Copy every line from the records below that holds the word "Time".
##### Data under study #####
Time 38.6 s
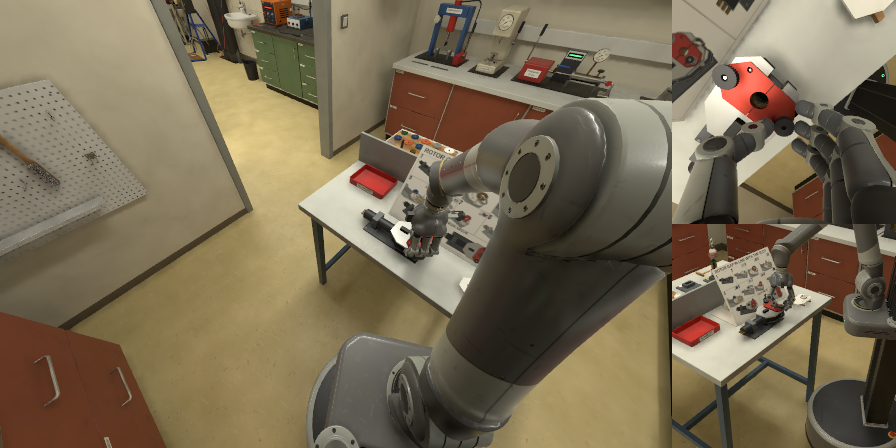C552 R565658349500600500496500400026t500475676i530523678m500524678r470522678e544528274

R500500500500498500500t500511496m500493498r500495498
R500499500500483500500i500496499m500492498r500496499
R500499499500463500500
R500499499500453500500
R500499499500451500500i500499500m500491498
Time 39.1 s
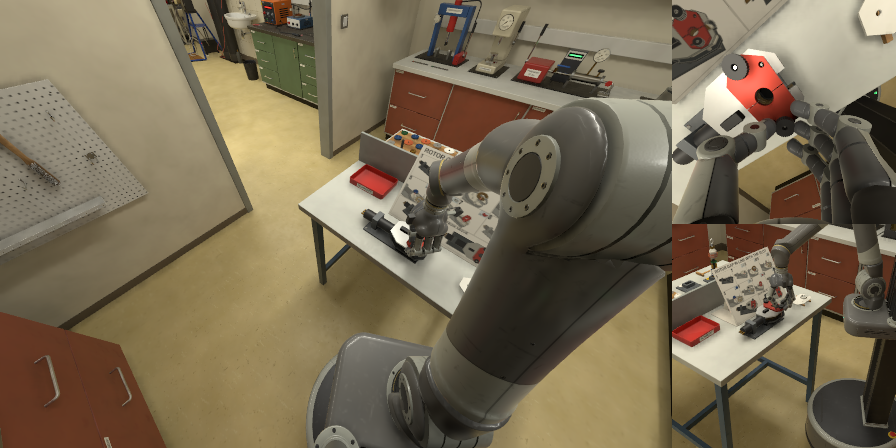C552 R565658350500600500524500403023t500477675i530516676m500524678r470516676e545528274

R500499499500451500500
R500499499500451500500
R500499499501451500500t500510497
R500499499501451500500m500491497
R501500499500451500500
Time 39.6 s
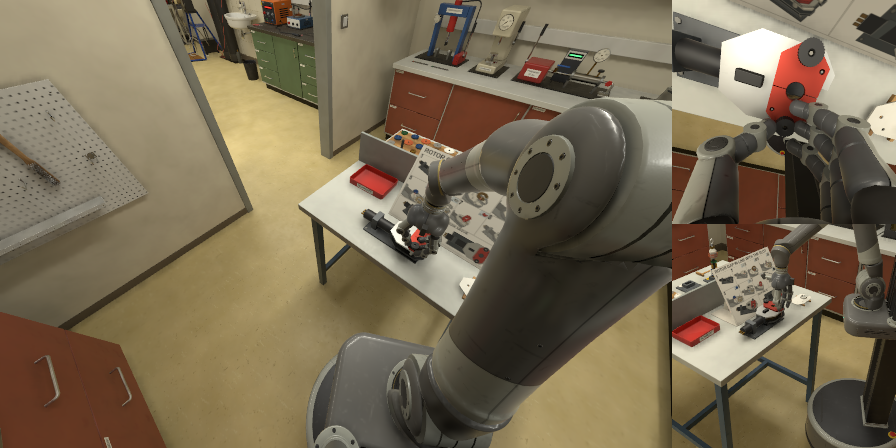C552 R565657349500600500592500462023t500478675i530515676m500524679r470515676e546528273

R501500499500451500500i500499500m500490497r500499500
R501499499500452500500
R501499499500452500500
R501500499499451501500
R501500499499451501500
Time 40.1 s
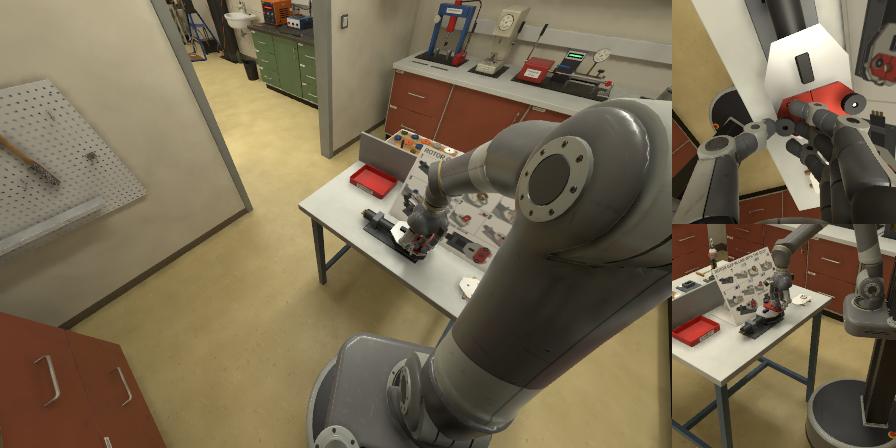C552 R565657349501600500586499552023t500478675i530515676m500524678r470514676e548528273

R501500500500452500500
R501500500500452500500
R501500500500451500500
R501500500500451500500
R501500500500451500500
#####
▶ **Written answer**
Time 38.6 s
Time 39.1 s
Time 39.6 s
Time 40.1 s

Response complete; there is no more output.